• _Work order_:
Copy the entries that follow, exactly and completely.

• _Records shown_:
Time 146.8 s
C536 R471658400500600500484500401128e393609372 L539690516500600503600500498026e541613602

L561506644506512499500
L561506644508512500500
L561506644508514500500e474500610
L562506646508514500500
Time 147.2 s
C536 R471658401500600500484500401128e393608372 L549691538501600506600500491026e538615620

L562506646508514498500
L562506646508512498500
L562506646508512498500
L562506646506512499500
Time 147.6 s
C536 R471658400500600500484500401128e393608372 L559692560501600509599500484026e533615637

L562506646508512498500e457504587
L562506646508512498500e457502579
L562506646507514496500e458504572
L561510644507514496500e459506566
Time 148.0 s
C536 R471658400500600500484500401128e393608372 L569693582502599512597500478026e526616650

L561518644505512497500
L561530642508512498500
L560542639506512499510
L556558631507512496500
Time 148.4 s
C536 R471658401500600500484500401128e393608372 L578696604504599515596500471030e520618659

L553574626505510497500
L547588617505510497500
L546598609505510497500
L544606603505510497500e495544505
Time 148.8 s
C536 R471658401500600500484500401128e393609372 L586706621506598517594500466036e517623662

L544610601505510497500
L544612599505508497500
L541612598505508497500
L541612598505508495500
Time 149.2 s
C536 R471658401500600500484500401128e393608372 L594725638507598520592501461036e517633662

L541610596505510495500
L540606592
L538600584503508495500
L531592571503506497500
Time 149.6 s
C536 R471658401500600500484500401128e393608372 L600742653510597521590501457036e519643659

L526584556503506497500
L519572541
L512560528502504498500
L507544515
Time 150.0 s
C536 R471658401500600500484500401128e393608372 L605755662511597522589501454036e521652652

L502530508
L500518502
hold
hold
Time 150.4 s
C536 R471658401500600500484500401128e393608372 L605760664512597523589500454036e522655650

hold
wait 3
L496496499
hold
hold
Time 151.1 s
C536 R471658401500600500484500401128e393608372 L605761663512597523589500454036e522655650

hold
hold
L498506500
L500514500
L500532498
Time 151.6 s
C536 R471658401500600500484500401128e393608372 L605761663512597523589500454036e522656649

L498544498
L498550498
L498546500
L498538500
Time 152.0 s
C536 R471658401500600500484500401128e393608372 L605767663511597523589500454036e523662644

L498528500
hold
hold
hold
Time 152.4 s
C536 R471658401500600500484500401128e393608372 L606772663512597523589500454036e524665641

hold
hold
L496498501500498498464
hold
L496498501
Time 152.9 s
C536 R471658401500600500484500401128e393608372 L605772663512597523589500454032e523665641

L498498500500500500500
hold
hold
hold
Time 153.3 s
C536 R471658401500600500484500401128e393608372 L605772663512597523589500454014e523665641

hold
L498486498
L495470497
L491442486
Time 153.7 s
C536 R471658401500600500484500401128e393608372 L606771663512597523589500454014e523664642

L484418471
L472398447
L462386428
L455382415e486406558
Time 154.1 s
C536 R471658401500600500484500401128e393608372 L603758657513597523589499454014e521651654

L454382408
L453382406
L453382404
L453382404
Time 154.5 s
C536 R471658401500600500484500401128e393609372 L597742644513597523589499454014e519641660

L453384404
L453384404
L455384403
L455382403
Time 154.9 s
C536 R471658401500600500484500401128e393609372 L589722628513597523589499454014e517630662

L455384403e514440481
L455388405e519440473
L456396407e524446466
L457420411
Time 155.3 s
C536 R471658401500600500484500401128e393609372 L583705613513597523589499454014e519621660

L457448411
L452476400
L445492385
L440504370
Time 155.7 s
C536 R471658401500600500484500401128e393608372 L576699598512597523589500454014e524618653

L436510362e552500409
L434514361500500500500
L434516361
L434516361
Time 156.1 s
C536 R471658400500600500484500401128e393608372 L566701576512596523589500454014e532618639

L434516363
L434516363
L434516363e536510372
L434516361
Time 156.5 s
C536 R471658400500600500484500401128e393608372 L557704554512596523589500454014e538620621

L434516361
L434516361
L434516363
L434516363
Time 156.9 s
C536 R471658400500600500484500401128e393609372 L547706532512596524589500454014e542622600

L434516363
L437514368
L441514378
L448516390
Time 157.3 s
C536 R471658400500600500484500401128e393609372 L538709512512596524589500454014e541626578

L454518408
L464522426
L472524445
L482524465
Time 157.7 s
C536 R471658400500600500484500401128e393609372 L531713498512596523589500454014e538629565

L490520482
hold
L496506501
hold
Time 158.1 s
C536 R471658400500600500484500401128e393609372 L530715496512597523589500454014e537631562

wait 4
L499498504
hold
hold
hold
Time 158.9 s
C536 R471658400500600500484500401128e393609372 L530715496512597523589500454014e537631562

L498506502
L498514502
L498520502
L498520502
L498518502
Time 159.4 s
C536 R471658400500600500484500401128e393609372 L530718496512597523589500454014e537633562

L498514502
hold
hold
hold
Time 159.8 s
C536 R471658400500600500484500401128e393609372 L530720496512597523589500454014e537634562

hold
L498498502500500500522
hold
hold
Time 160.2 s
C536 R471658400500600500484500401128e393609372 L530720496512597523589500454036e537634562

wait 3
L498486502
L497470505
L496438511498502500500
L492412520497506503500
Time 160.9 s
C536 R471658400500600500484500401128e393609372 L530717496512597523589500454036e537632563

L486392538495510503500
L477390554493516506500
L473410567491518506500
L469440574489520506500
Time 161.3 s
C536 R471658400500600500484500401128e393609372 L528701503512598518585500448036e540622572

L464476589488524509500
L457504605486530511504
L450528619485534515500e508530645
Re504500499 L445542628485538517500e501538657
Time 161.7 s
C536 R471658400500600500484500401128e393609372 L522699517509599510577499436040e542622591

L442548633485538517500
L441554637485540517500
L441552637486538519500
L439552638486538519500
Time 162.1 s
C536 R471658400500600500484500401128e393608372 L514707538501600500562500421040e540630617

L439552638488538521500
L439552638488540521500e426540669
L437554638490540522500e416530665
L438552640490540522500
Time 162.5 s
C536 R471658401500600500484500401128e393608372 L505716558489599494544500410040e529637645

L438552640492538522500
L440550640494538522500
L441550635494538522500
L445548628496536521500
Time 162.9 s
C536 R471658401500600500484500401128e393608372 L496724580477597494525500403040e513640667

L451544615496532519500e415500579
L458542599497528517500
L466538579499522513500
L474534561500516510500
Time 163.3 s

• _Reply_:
Time 146.8 s
C536 R471658400500600500484500401128e393609372 L539690516500600503600500498026e541613602

L561506644506512499500
L561506644508512500500
L561506644508514500500e474500610
L562506646508514500500
Time 147.2 s
C536 R471658401500600500484500401128e393608372 L549691538501600506600500491026e538615620

L562506646508514498500
L562506646508512498500
L562506646508512498500
L562506646506512499500
Time 147.6 s
C536 R471658400500600500484500401128e393608372 L559692560501600509599500484026e533615637

L562506646508512498500e457504587
L562506646508512498500e457502579
L562506646507514496500e458504572
L561510644507514496500e459506566
Time 148.0 s
C536 R471658400500600500484500401128e393608372 L569693582502599512597500478026e526616650

L561518644505512497500
L561530642508512498500
L560542639506512499510
L556558631507512496500
Time 148.4 s
C536 R471658401500600500484500401128e393608372 L578696604504599515596500471030e520618659

L553574626505510497500
L547588617505510497500
L546598609505510497500
L544606603505510497500e495544505
Time 148.8 s
C536 R471658401500600500484500401128e393609372 L586706621506598517594500466036e517623662

L544610601505510497500
L544612599505508497500
L541612598505508497500
L541612598505508495500
Time 149.2 s
C536 R471658401500600500484500401128e393608372 L594725638507598520592501461036e517633662

L541610596505510495500
L540606592
L538600584503508495500
L531592571503506497500
Time 149.6 s
C536 R471658401500600500484500401128e393608372 L600742653510597521590501457036e519643659

L526584556503506497500
L519572541
L512560528502504498500
L507544515
Time 150.0 s
C536 R471658401500600500484500401128e393608372 L605755662511597522589501454036e521652652

L502530508
L500518502
hold
hold
Time 150.4 s
C536 R471658401500600500484500401128e393608372 L605760664512597523589500454036e522655650

hold
wait 3
L496496499
hold
hold
Time 151.1 s
C536 R471658401500600500484500401128e393608372 L605761663512597523589500454036e522655650

hold
hold
L498506500
L500514500
L500532498
Time 151.6 s
C536 R471658401500600500484500401128e393608372 L605761663512597523589500454036e522656649

L498544498
L498550498
L498546500
L498538500
Time 152.0 s
C536 R471658401500600500484500401128e393608372 L605767663511597523589500454036e523662644

L498528500
hold
hold
hold
Time 152.4 s
C536 R471658401500600500484500401128e393608372 L606772663512597523589500454036e524665641

hold
hold
L496498501500498498464
hold
L496498501
Time 152.9 s
C536 R471658401500600500484500401128e393608372 L605772663512597523589500454032e523665641

L498498500500500500500
hold
hold
hold
Time 153.3 s
C536 R471658401500600500484500401128e393608372 L605772663512597523589500454014e523665641

hold
L498486498
L495470497
L491442486
Time 153.7 s
C536 R471658401500600500484500401128e393608372 L606771663512597523589500454014e523664642

L484418471
L472398447
L462386428
L455382415e486406558
Time 154.1 s
C536 R471658401500600500484500401128e393608372 L603758657513597523589499454014e521651654

L454382408
L453382406
L453382404
L453382404
Time 154.5 s
C536 R471658401500600500484500401128e393609372 L597742644513597523589499454014e519641660

L453384404
L453384404
L455384403
L455382403
Time 154.9 s
C536 R471658401500600500484500401128e393609372 L589722628513597523589499454014e517630662

L455384403e514440481
L455388405e519440473
L456396407e524446466
L457420411
Time 155.3 s
C536 R471658401500600500484500401128e393609372 L583705613513597523589499454014e519621660

L457448411
L452476400
L445492385
L440504370
Time 155.7 s
C536 R471658401500600500484500401128e393608372 L576699598512597523589500454014e524618653

L436510362e552500409
L434514361500500500500
L434516361
L434516361
Time 156.1 s
C536 R471658400500600500484500401128e393608372 L566701576512596523589500454014e532618639

L434516363
L434516363
L434516363e536510372
L434516361
Time 156.5 s
C536 R471658400500600500484500401128e393608372 L557704554512596523589500454014e538620621

L434516361
L434516361
L434516363
L434516363
Time 156.9 s
C536 R471658400500600500484500401128e393609372 L547706532512596524589500454014e542622600

L434516363
L437514368
L441514378
L448516390
Time 157.3 s
C536 R471658400500600500484500401128e393609372 L538709512512596524589500454014e541626578

L454518408
L464522426
L472524445
L482524465
Time 157.7 s
C536 R471658400500600500484500401128e393609372 L531713498512596523589500454014e538629565

L490520482
hold
L496506501
hold
Time 158.1 s
C536 R471658400500600500484500401128e393609372 L530715496512597523589500454014e537631562

wait 4
L499498504
hold
hold
hold
Time 158.9 s
C536 R471658400500600500484500401128e393609372 L530715496512597523589500454014e537631562

L498506502
L498514502
L498520502
L498520502
L498518502
Time 159.4 s
C536 R471658400500600500484500401128e393609372 L530718496512597523589500454014e537633562

L498514502
hold
hold
hold
Time 159.8 s
C536 R471658400500600500484500401128e393609372 L530720496512597523589500454014e537634562

hold
L498498502500500500522
hold
hold
Time 160.2 s
C536 R471658400500600500484500401128e393609372 L530720496512597523589500454036e537634562

wait 3
L498486502
L497470505
L496438511498502500500
L492412520497506503500
Time 160.9 s
C536 R471658400500600500484500401128e393609372 L530717496512597523589500454036e537632563

L486392538495510503500
L477390554493516506500
L473410567491518506500
L469440574489520506500
Time 161.3 s
C536 R471658400500600500484500401128e393609372 L528701503512598518585500448036e540622572

L464476589488524509500
L457504605486530511504
L450528619485534515500e508530645
Re504500499 L445542628485538517500e501538657
Time 161.7 s
C536 R471658400500600500484500401128e393609372 L522699517509599510577499436040e542622591

L442548633485538517500
L441554637485540517500
L441552637486538519500
L439552638486538519500
Time 162.1 s
C536 R471658400500600500484500401128e393608372 L514707538501600500562500421040e540630617

L439552638488538521500
L439552638488540521500e426540669
L437554638490540522500e416530665
L438552640490540522500
Time 162.5 s
C536 R471658401500600500484500401128e393608372 L505716558489599494544500410040e529637645

L438552640492538522500
L440550640494538522500
L441550635494538522500
L445548628496536521500
Time 162.9 s
C536 R471658401500600500484500401128e393608372 L496724580477597494525500403040e513640667

L451544615496532519500e415500579
L458542599497528517500
L466538579499522513500
L474534561500516510500
Time 163.3 s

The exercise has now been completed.